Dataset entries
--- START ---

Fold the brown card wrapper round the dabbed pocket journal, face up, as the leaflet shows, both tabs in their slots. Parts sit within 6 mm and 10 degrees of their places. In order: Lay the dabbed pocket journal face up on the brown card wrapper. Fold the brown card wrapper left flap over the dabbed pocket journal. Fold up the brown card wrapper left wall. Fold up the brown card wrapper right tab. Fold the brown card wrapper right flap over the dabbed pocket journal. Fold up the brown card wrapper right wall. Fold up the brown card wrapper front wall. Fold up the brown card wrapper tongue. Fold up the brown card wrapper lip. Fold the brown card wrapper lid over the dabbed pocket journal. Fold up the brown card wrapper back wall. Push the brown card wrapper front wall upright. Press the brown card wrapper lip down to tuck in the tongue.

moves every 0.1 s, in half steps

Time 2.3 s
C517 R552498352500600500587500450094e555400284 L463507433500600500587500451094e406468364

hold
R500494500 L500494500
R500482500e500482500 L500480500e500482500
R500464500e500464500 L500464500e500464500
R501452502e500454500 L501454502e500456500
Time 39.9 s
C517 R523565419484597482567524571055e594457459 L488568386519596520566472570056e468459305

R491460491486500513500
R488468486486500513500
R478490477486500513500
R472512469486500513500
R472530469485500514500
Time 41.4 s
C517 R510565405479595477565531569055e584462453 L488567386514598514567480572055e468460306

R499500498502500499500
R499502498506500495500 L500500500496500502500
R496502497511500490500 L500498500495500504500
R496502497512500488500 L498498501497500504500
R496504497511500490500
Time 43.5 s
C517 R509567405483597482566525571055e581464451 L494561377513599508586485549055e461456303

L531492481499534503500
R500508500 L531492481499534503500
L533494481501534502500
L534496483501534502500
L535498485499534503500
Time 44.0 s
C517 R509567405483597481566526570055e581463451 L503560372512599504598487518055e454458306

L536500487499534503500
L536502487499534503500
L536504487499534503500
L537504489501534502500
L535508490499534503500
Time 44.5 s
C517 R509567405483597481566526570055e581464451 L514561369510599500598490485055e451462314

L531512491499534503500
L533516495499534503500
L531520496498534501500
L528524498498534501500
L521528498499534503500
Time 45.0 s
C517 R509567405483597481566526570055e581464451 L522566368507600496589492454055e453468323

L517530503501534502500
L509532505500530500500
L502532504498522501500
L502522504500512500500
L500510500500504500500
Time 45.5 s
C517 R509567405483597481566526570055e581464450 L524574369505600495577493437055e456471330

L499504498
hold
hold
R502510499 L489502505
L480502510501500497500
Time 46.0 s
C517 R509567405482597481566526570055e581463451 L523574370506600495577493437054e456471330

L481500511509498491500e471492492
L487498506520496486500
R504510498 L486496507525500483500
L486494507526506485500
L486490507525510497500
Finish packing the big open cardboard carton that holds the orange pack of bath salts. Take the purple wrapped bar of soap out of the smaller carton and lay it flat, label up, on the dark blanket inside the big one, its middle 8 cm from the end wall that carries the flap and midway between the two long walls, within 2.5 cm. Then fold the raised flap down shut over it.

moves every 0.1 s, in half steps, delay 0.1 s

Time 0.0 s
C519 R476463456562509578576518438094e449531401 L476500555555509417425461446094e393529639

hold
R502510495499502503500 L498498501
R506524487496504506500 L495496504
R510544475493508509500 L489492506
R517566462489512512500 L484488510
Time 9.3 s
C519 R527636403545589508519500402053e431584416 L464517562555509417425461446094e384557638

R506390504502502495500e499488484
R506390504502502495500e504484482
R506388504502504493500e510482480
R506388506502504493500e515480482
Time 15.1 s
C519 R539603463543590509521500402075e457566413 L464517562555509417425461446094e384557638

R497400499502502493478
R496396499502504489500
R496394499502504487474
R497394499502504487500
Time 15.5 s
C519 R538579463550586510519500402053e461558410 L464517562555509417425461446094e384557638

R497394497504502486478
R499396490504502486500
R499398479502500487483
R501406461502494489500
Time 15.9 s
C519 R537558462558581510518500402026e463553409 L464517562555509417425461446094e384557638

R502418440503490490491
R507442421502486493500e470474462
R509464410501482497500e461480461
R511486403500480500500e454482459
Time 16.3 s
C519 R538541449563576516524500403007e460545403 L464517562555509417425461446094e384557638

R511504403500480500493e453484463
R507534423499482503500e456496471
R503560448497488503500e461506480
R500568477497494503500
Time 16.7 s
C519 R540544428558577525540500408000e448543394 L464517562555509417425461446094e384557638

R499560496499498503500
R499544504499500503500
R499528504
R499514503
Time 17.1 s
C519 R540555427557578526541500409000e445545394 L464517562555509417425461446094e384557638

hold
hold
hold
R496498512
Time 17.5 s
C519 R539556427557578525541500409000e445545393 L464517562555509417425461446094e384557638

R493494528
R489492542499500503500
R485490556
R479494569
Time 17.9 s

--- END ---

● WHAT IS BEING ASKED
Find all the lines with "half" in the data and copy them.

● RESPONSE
moves every 0.1 s, in half steps
moves every 0.1 s, in half steps, delay 0.1 s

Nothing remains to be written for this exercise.